I am 86 years old and have been on PD for 2 years

I just had my current PET and would like to know what it means when you go from a low average to a high average.
I am also getting ready for an adequacy test the end of this month, and would like to know if there is anything I can do to bump up my results as I have been in the hospital 4 times in the last 3 months.

I know that 1.7 is the base but before the hospital visits I was a 1.95 for adequacy. I am now a 1.45.
Not good.
Any help would be appreciated.

Here’s info on the peritoneal equilibration test (PET) that describes the test and what the results mean so far as which type of PD is best based on how high or low the rate of toxin transport across the peritoneal membrane.

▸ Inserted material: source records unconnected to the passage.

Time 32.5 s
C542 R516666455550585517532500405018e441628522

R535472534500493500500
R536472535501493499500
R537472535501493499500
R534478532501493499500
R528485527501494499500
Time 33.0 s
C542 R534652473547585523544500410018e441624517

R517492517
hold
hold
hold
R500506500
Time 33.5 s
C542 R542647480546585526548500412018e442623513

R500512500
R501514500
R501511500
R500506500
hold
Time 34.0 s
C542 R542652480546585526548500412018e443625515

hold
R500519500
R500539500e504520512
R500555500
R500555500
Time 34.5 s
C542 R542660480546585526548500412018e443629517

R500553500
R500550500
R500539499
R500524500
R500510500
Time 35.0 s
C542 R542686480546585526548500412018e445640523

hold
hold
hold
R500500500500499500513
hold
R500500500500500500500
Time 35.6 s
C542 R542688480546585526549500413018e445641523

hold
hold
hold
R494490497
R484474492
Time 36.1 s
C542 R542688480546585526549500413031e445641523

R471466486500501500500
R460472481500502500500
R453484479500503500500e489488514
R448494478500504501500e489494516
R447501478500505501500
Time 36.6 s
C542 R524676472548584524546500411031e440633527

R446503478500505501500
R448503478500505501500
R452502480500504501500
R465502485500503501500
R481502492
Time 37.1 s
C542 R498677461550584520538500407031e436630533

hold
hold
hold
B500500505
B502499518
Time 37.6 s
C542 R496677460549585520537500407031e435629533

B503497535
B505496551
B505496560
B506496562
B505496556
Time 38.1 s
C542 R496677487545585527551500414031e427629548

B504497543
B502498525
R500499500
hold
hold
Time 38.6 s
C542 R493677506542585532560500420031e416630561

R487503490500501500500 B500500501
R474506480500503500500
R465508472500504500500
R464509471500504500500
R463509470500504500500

What were you in the hospital for? When was the PET done? Was the PET done correctly? If your Kt/V is dropping you may need a change in your PD prescription. I’d suggest you talk with your doctor about your concerns.

Hi Beth:
Sorry it took so long to answer you. I am typing this for my Husband and we are a bit confused. We have clinic through Davita in Pahrump, NV and a lot has changed lately.
My Husband was in the hospital 3 times for high ammonia levels even though his liver is fine. Before these hospital stays he had UTI’s and then at the same time he was diagnosed with a Superbug Ecoli that was almost untreatable. They gave him Meripenum.
The problem is I am not getting straight answers from his nephologist and concerned because he says my Husband needs Hemodialysis and that his membrane has deteriorated. If this is true how can he pass a PET test with a high average.
Also, since he came out of the hospital he has almost quit urinating. He was really doing great with that and now nothing.
We are getting ready for an adequacy test next week and he says that we will see what it shows and possibly add a extraneal bag and see if we can bring his number back.
I am finding it very hard to believe he is for my Husband and not just trying to get him to quit PD. He is trying to lump him in with all his other patients so I am trying to get a second opinion. Anything you can give me would be helpful. I really don’t want him to go back on Hemo because it was very hard on him the first time. He died for 10 minutes after the first prescription was administered in 2016.
Perhaps you can inquire what others think there too and come up with something. I can provide more information if you want.
Thanks so much,
Judy Pierce

High ammonia levels in blood (blood urea nitrogen or BUN) can indicate liver disease (which you say he doesn’t have), and it can indicate kidney failure. People with kidney failure can have breath or skin that smell like ammonia from uremia when dialysis isn’t working as well as it should.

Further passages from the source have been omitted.